# Putnam 2003 A4

1. Oct 26, 2007

### ehrenfest

1. The problem statement, all variables and given/known data
Here is the problem.
http://www.unl.edu/amc/a-activities/a7-problems/putnam/-pdf/2003.pdf [Broken]
Here is the solution.
http://www.unl.edu/amc/a-activities/a7-problems/putnam/-pdf/2003s.pdf [Broken]
How can they assume, WLOG, in case 2 that B = 0 and A => a > 0 ? It seems to me like that kills generality!

2. Relevant equations

3. The attempt at a solution

Last edited by a moderator: May 3, 2017
2. Oct 26, 2007

### Kummer

When they say B = 0 that has nothing to do with a generality argument. That is something you can say. Because if you complete the square on RHS you have just Nx^2+D with no middle term. That is what they mean by "shifting x" so if you shift x by x - B/A then you end up with a quadradic missing a middle term.

The only generality argument is that a>0 or a<0. So say that a>0. In that case it must mean that A>=a>0 because otherwise LHS is a quadradic of a bigger coefficient.

Last edited by a moderator: May 3, 2017
3. Oct 26, 2007

### ehrenfest

I see for the first part. But you mean shift by x - B/2A, right?
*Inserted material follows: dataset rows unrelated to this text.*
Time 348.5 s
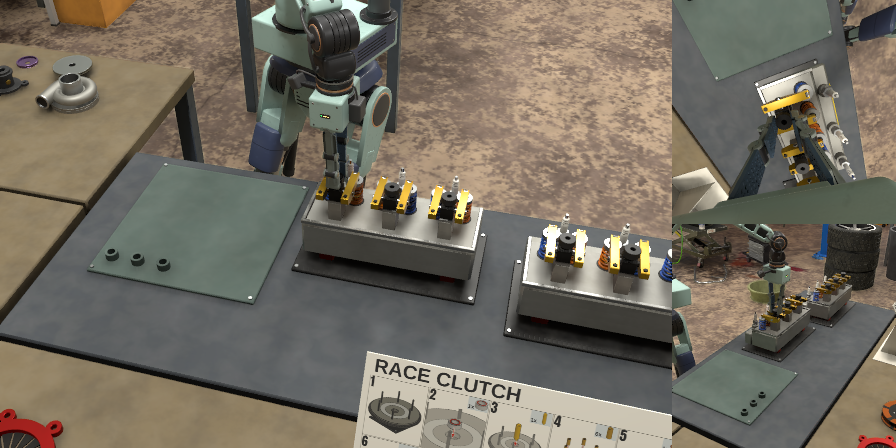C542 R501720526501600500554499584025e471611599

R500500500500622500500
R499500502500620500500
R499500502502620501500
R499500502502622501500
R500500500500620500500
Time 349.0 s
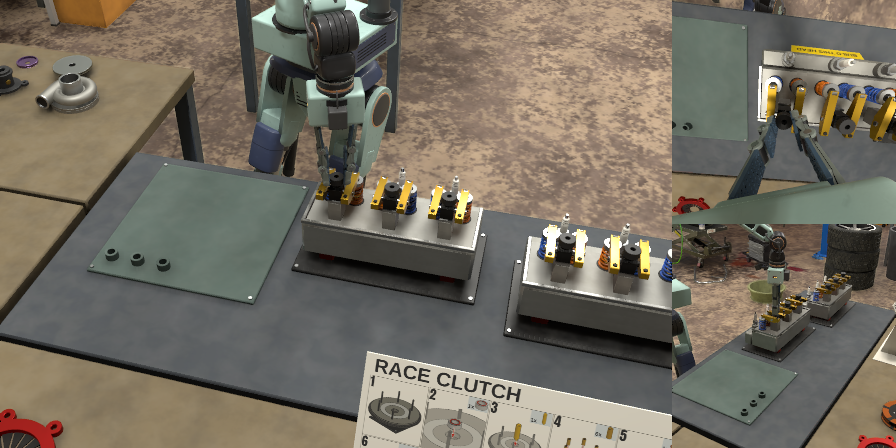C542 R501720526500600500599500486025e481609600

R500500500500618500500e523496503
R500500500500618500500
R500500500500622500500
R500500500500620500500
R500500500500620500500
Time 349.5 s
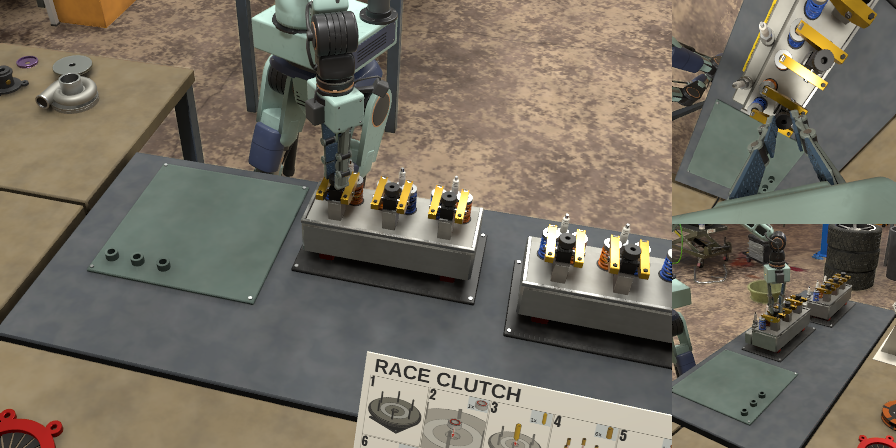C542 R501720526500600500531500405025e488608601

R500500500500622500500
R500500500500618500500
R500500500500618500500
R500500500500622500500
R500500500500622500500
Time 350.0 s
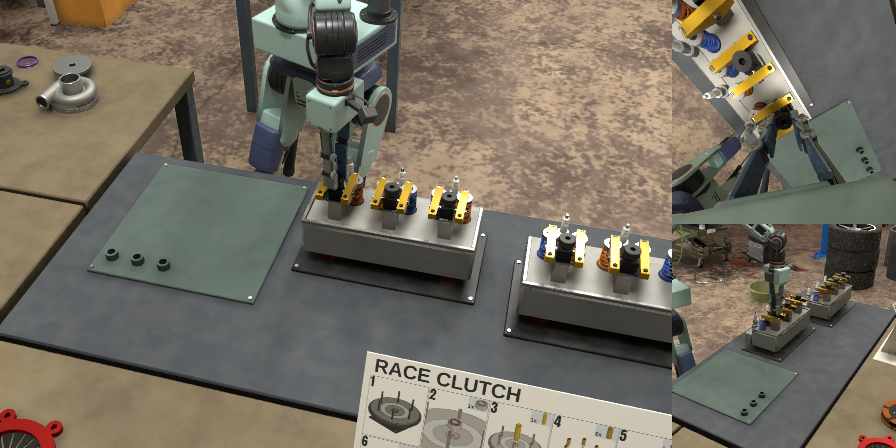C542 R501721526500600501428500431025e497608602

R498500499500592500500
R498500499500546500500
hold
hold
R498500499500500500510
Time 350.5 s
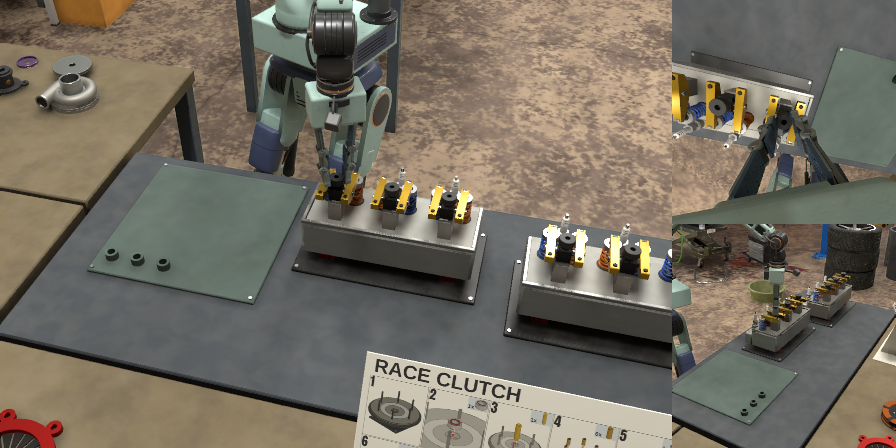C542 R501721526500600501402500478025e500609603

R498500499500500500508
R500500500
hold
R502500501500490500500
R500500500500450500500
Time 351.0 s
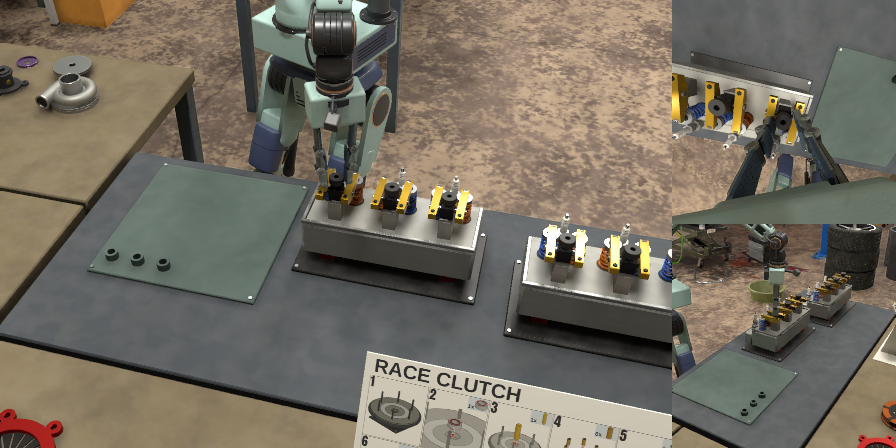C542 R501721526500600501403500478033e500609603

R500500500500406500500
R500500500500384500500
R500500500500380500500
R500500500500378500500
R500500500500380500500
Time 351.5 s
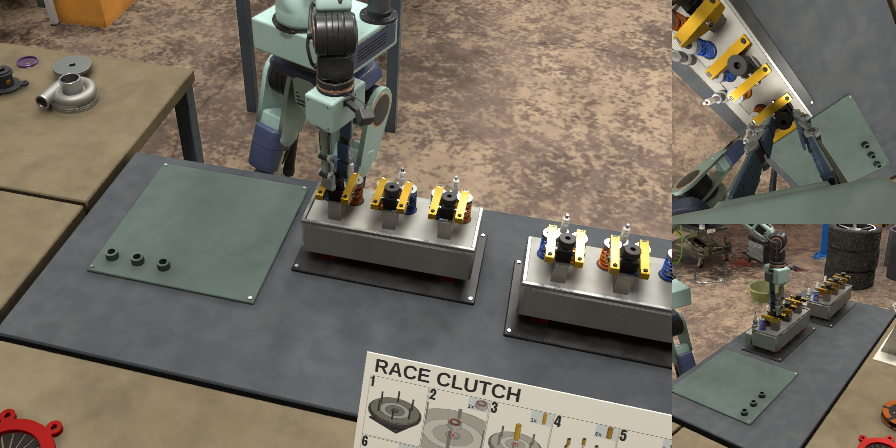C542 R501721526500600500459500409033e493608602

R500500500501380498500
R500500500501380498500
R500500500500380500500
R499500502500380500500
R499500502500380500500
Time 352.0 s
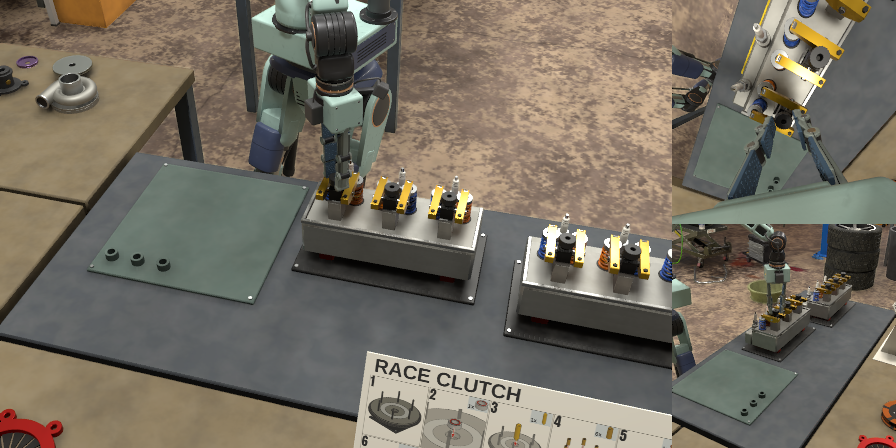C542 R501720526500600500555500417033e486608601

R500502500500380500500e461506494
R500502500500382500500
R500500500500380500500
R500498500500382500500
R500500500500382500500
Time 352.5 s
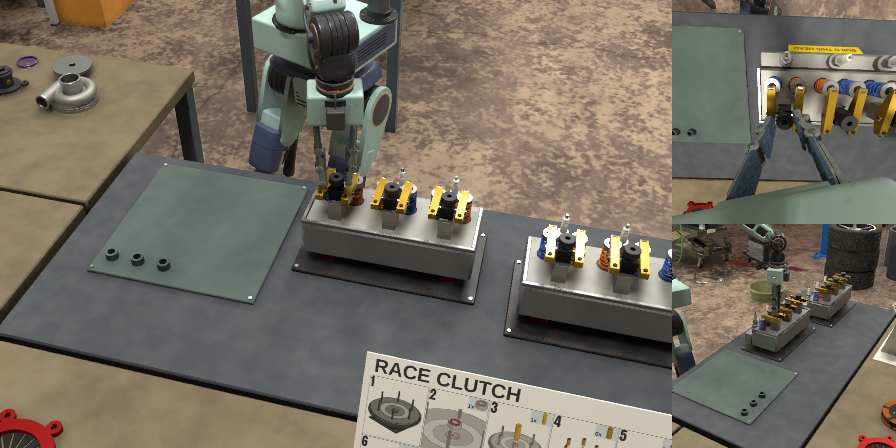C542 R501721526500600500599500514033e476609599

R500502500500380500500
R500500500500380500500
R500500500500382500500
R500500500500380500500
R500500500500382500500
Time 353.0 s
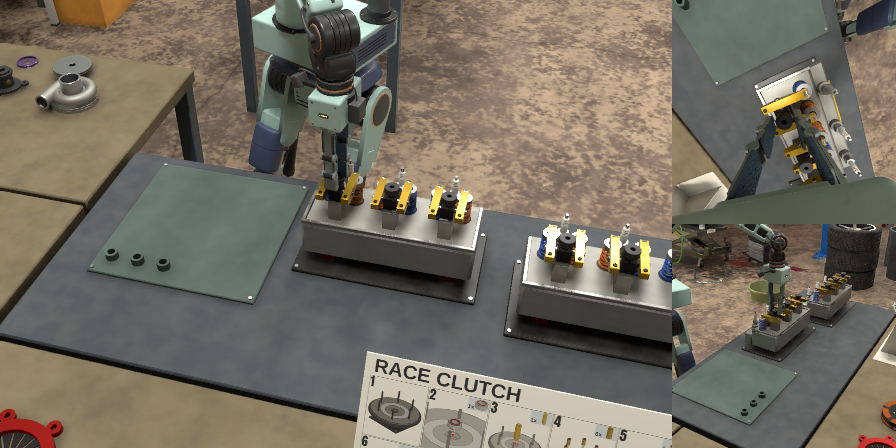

But I do not see why you keep generality when you assume a > 0. Why do you not have to consider the case where a<0?

4. Oct 26, 2007

### Kummer

Because the proof for a>0 and a<0 are almost identical. For definiteness it is easier to solve one of these cases. The other remaining case is similar.
http://en.wikipedia.org/wiki/Without_loss_of_generality

5. Oct 26, 2007

### ehrenfest

On second thought, I do not see why it is readily apparant that we can set B = 0. When you change coordinates to x - B/2A, how do you know that you are still in case 2? Maybe that is true, but it seems like that they would need to prove that...